I started with a blank table that looks like this:
I then read around the zingara system, which as you can imagine, is about as varied as the people who used it. There is no one ‘right’ or ‘canonical’ system, so I munged together a bunch of things I read about in internet articles, reviews in 19th-century periodicals, or books like Edward Taylor’s History of Playing Cards. The zingara tradition I had chosen also dated back to the 1800s, so it originally included some outmoded and flat-out sexist and/or racist features. I didn’t want that in my deck, so I took the opportunity of updating some parts. Ultimately I ended up with this:
Now I had my four suits, and the meanings for each card. Time for some pictures!
Modern card suits tend to use extremely crisp designs. I wanted my deck to feel old, so I mussed up the icons a little and chose a subtle cream colour for the background to imply old printers’ blocks and aged paper. Here’s a comparison of modern icons (on the left) versus my zingara ones.
The changes are subtle, but they really add up when you see them on the final designs:
Now for the face cards. These are the Jacks, Queens and Kings of each suit. This is where Cultist Simulator comes back in: bearing in mind the card meanings I’d decided from my zingara research, what Cultist characters best suited those descriptions, and also made thematic sense in groups? I also had to balance which colours worked best, bearing in mind Hearts and Diamonds are red while Clubs and Spades are black.
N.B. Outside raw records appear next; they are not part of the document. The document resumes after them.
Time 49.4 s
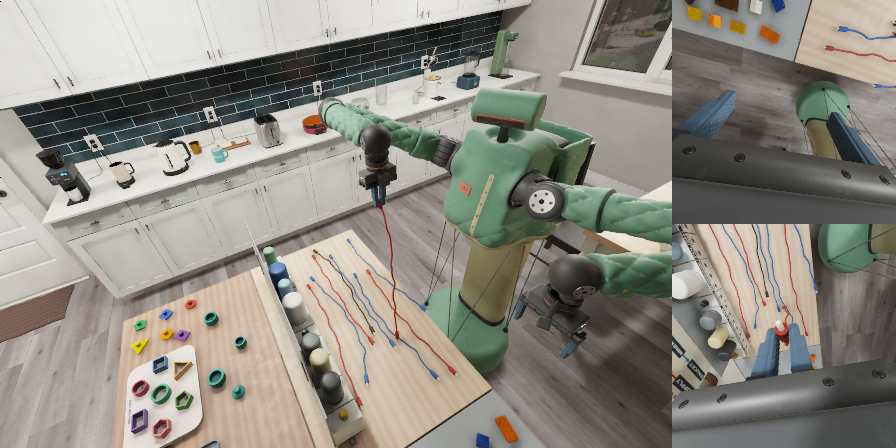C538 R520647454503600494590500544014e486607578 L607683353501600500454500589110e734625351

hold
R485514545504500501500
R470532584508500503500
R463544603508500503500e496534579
Here’s what I ended up with:
I’m pretty happy with the results. Hearts, the friendliest zingara suit, has the jolliest colour scheme. Diamonds lets me lean into Cultist‘s Grail aspect by doubling down on the red. Clubs is a serious zingara suit, befitting cultists like Victor and Rose. And Spades, traditionally the worst suit of all, lets me put Neville in as a useless man. Win!
Step five: GUBBINS
Now the final part of the process. I had my main designs, but I needed a few more things before I could call the deck done.
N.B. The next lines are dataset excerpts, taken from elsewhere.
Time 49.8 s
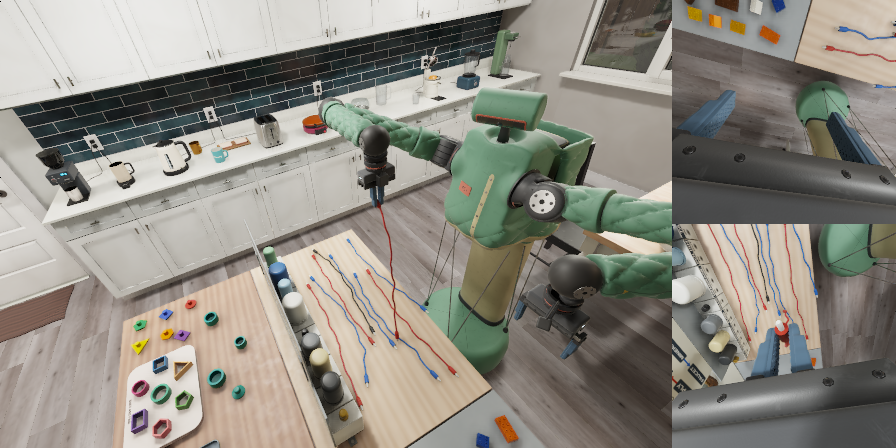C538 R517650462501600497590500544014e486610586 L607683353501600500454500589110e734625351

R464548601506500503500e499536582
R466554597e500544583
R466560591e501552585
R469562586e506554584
I needed a design for the back of all 52 cards…
…a design for the tuck box containing the deck…
…to write up and design the instructions leaflet, explaining my version of the zingara fortune-telling system…
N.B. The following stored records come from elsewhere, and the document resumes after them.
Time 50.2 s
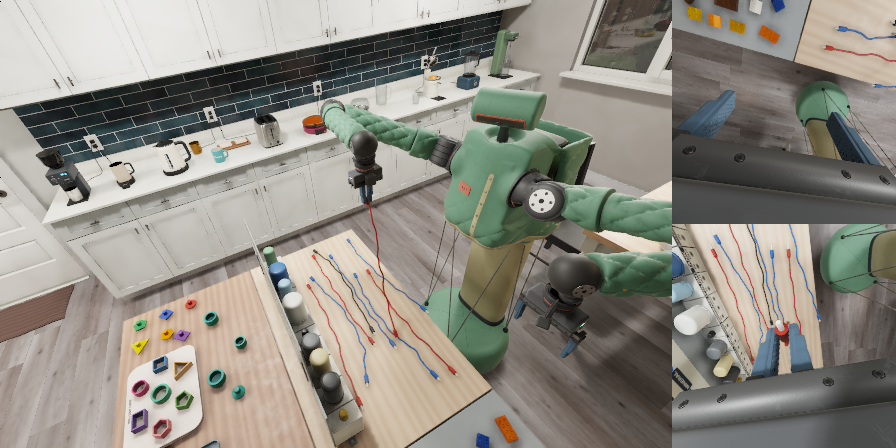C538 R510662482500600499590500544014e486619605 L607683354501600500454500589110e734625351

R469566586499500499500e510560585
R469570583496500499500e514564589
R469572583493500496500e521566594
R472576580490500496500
… and to sort gold foil accents on all cards and the box, to make it feel magical. The end result that I ended up sending to my printer looked like this.
Eagle-eyed readers might have clocked that I buggered up the instruction leaflet designs, because my mental object rotation skills are that of a dried sponge. So I was extremely grateful I opted to pay for one test deck before ordering 2,000 copies. PHEW.
Step six: it’s done!
After the near-disaster with the backwards instructions leaflet, here’s how the deck came together IRL. I’m really pleased with them! You can get them here, if you like – but hopefully this has also helped explain how these things get made. Happy fortune-telling!
*Yes, this does mean my boxes live under the stairs. Into the cupboard they go.
I remember my mother telling me a story about a woman that she would go to as a teenager (probably in the early 70’s) to have her fortune read. The woman was blind and she read fortune with a normal pack of cards, like a Bicycle deck. Of course, my mother swore up and down about the accuracy of the readings, but I was always curious as to the method the woman used to read the fortune.
Your post illuminated a part of fortune telling I was previously unfamiliar with, so I just wanted to say thanks! The design for the deck is great, btw!